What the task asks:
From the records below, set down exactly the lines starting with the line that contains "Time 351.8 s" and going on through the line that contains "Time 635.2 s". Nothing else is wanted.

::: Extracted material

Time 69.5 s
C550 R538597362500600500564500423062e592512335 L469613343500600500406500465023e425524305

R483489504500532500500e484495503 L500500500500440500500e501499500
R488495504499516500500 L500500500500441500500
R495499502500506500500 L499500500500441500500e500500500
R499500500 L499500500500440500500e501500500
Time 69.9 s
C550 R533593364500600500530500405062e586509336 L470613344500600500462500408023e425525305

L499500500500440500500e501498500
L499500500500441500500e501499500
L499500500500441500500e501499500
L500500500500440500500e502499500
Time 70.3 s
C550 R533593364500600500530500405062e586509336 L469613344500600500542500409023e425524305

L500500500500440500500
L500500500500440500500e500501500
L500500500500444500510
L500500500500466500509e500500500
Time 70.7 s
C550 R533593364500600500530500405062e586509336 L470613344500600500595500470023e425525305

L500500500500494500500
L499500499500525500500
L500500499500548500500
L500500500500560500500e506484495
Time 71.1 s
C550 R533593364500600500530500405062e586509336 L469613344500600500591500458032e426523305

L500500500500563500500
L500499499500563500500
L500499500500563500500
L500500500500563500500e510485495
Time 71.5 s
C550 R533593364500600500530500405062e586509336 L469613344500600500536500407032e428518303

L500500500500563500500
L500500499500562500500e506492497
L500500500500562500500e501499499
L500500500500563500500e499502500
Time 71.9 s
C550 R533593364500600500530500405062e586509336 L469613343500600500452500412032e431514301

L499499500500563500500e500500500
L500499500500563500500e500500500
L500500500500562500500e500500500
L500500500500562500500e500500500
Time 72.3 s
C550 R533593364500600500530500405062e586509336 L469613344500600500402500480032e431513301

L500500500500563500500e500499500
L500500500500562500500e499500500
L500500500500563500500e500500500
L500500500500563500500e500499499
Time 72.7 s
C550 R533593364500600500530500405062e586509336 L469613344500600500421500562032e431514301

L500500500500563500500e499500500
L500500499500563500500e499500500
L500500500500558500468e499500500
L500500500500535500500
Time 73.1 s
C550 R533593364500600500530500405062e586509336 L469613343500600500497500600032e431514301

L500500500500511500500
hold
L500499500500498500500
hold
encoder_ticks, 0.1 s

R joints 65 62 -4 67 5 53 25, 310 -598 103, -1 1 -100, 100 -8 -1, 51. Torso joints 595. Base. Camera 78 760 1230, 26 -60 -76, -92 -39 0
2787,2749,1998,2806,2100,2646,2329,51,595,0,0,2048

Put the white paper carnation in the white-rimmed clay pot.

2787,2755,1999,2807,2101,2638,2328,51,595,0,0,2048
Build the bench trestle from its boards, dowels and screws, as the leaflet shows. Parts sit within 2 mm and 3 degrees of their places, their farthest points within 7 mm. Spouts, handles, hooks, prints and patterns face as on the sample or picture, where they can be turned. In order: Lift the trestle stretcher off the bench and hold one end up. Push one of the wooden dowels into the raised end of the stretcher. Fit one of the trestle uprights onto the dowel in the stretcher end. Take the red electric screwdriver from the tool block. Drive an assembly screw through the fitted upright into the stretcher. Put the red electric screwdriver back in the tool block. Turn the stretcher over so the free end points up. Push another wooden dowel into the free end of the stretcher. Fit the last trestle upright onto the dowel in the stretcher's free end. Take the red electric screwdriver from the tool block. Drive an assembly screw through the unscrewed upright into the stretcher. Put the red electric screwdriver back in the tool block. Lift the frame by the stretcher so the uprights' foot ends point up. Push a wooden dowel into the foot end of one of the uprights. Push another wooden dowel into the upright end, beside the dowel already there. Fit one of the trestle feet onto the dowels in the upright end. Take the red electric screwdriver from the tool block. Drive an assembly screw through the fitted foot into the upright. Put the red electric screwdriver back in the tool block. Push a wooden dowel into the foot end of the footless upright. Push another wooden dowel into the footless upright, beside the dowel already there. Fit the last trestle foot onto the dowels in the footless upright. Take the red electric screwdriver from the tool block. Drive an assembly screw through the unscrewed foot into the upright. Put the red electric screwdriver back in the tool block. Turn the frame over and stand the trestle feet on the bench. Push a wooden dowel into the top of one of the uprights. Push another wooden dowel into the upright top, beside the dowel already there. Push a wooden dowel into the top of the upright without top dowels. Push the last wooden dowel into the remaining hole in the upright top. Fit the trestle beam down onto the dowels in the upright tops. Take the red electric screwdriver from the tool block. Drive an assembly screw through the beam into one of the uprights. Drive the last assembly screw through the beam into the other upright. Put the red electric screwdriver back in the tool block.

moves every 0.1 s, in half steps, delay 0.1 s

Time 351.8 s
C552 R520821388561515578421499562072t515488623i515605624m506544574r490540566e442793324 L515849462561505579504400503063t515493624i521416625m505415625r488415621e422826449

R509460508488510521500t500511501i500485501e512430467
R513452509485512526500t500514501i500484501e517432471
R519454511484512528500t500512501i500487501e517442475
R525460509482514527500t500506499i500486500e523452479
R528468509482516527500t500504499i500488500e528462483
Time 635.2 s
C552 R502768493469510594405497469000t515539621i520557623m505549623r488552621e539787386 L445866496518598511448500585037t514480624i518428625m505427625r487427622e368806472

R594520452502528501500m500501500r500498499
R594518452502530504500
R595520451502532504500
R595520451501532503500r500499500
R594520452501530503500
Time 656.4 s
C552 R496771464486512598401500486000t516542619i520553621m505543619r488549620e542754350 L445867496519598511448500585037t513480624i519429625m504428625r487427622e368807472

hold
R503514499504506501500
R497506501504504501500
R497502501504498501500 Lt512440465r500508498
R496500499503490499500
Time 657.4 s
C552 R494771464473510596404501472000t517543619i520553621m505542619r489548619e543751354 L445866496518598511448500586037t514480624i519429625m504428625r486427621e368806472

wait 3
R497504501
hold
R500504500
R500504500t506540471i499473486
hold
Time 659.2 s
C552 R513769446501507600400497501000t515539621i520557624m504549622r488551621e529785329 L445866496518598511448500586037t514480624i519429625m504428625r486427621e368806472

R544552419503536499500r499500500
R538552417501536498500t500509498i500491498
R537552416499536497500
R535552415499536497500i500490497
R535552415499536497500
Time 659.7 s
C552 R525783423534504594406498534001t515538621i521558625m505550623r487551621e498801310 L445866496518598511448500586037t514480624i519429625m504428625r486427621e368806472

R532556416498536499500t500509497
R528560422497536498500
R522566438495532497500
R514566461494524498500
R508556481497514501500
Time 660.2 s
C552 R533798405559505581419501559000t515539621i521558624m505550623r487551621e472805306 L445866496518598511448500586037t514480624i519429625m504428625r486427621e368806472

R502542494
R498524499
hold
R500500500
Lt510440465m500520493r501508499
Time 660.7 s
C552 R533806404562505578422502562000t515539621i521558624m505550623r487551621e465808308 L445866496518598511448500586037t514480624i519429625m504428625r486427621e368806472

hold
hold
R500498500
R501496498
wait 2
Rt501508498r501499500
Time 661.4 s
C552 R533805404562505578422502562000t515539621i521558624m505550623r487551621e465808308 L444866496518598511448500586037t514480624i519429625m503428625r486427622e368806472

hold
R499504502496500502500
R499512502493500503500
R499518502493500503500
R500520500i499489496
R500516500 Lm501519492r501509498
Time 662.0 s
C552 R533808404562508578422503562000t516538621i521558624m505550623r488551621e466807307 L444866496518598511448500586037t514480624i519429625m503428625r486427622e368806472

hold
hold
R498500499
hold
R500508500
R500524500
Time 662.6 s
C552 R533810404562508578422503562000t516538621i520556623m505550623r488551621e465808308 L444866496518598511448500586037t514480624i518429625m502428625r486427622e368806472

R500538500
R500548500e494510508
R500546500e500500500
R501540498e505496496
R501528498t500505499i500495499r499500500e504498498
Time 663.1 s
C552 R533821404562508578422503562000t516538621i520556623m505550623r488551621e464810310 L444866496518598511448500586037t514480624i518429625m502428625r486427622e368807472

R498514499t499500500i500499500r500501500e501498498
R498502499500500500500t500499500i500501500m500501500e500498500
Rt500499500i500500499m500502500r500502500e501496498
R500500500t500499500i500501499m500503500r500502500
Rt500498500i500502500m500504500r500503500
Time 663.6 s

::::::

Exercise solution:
Time 351.8 s
C552 R520821388561515578421499562072t515488623i515605624m506544574r490540566e442793324 L515849462561505579504400503063t515493624i521416625m505415625r488415621e422826449

R509460508488510521500t500511501i500485501e512430467
R513452509485512526500t500514501i500484501e517432471
R519454511484512528500t500512501i500487501e517442475
R525460509482514527500t500506499i500486500e523452479
R528468509482516527500t500504499i500488500e528462483
Time 635.2 s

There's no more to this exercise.